Technologie in de keuken van restaurants heeft de laatste twintig jaar een stevige veranderslag doorgemaakt. Was het vroeger bij de heteluchtoven een kwestie van knop aan- of uitzetten en temperatuur kiezen, tegenwoordig bestaat er apparatuur die je kunt aansturen met programma’s op een usb-stick voor uiteenlopende recepten. “Aardbeien met water en suiker er in, het juiste programma kiezen, even later heb je smakelijke aardbeienpuree”, reflecteert sterrenchef Stefan van Sprang de mogelijkheden van de nieuwste generatie combisteamers. Hij is samen met Robbert Veuger eigenaar van Aan de Poel in Amstelveen, getooid met twee Michelinsterren.
De vraag is: wil je als sterrenkok eigen ambachtelijke kwaliteiten uit handen geven aan nieuwe technologie? Het antwoord van Stefan van Sprang is genuanceerd. “Als je vijf liter water aan de kook wilt brengen, dan vergt dat bij een traditionele gasplaat twintig minuten. Bij een inductiekookplaat gaat het om vijf minuten. En dan is de keuze natuurlijk snel gemaakt”, zegt hij, terwijl ook apparaten als thermoblenders of de magimix hun eigen kwaliteiten hebben. “Het snijden van champignons gaat tien keer zo snel. De tapenade voor de basis van champignonsoep is veel sneller bereid.”

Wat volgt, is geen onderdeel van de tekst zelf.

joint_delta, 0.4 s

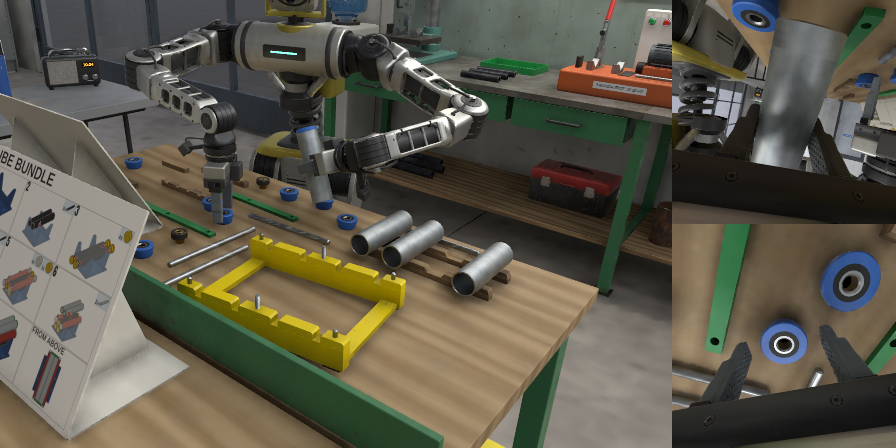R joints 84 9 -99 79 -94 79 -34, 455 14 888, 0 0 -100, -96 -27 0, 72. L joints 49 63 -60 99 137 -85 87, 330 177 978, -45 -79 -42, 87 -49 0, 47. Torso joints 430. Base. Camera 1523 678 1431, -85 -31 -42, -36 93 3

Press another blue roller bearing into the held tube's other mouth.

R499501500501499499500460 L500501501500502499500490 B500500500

Niettemin, hebben we het over het kookproces zelf, dan toont Stefan van Sprang zich stukken conservatiever van aard. Geef hem maar traditionele gaspitten in plaats van een inductiekookplaat. “Nieuwe technologie levert veel voordeel op, maar als het gaat om het bereiden van gerechten, dan blijf ik trouw aan gas. Dat heeft er ook een beetje mee te maken dat deze keuken tien jaar oud is. We hebben wel een tappanyaki-plaat en verschillende inductieplaatjes. Verder is er bij een toprestaurant als dit ook een vorm van gevoel nodig bij het toebereiden. Daar komt bij dat we hier een grote open keuken hebben. We willen gasten deelgenoot laten uitmaken van het totaalconcept.”

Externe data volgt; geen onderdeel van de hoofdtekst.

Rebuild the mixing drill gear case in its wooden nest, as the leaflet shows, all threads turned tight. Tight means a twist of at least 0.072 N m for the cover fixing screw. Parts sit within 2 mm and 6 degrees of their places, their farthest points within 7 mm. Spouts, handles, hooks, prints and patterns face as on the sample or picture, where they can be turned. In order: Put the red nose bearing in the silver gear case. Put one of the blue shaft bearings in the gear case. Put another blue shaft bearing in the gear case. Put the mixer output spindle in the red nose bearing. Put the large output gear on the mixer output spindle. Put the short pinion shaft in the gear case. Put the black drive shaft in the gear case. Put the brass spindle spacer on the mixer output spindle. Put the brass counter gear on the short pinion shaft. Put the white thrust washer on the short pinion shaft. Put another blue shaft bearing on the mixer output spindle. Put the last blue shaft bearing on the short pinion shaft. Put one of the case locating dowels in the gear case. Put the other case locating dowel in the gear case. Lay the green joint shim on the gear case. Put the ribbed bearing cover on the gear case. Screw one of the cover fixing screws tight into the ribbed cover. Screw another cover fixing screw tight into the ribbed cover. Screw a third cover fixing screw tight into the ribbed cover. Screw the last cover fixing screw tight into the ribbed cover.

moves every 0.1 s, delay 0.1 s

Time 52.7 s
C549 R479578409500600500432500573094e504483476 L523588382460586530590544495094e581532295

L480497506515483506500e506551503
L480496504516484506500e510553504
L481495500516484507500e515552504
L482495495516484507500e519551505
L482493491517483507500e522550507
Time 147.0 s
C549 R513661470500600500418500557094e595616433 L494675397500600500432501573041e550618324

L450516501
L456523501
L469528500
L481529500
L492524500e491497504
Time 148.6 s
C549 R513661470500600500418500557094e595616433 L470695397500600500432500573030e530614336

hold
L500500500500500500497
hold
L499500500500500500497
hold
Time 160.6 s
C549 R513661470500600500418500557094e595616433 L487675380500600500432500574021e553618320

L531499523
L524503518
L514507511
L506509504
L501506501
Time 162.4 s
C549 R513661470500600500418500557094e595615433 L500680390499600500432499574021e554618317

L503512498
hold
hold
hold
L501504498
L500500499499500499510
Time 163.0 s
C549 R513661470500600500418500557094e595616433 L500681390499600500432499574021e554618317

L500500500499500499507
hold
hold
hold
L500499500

Televisiekok Robert Kranenborg, die als chef-kok bij La Rive in het Amsterdamse Amstel Hotel twee sterren haalde, toont zich minder terughoudend als het gaat om gebruik van nieuwe technologie. Niet zozeer omdat hij er onomwonden voorstander van is, maar omdat de slimme generatie keukenapparatuur een oplossing vormt voor gemiste vaardigheden. Robert Kranenborg stond al met zijn vijftiende achter het gasfornuis. Hij heeft er pakweg twintig jaar over gedaan om zich omhoog te werken tot één van de bekendste koks in ons land. Twintig jaar. Lange tijd. En genoeg tijd om de finesses van de kookkunst in je vingers te krijgen.

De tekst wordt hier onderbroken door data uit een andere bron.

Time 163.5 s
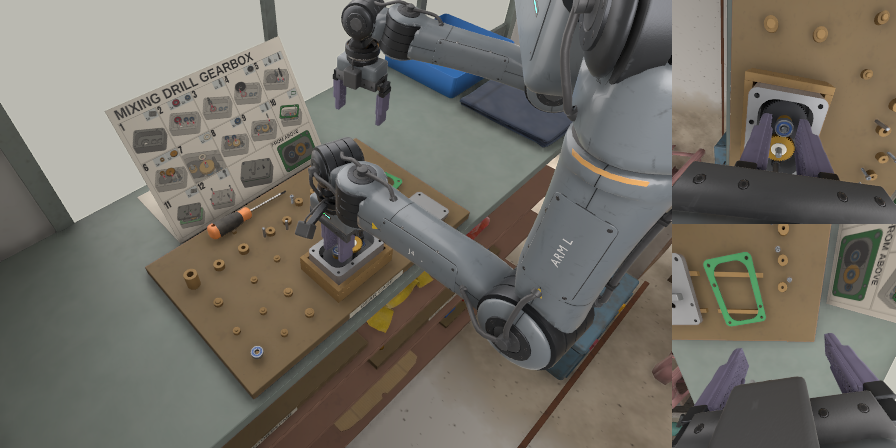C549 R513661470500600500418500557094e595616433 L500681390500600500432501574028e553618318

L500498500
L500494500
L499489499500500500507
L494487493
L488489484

“Kom daar nog maar eens om”, stelt Robert Kranenborg. De jeugd doorloopt niet de praktijkopleiding achter het gasfornuis, maar wil met een paar jaar school het koksdiploma op zak hebben. Daar kan je treurig om zijn, dat is in ieder geval de realiteit van nu. “Ik heb nog geleerd te werken met een kookplaat op gasbrander. Hoe verder naar buiten van de ring, hoe lager de temperatuur. Dat vergt jaren van ervaring voordat je er optimaal mee kunt werken. Nu schaal je de temperatuur in op de keramische kookplaat en je hebt er geen omkijken meer naar. Dat is niet meer het vertrouwde vakmanschap. Dat niet, maar wat heb je aan vergane romantiek als jonge koks het kookvak niet tot de kleinste details in hun vingers hebben.”
Want vergeet niet, benadrukt Robert Kranenborg tot slot, het gaat om de gast. Die moet in de hoofdrol zitten. En niet de kok. “Moderne technologie verkleint de kans op het verprutsen van gerechten. Als de gast vijftig euro uitgeeft, dan wil die geen mislukte maaltijd.”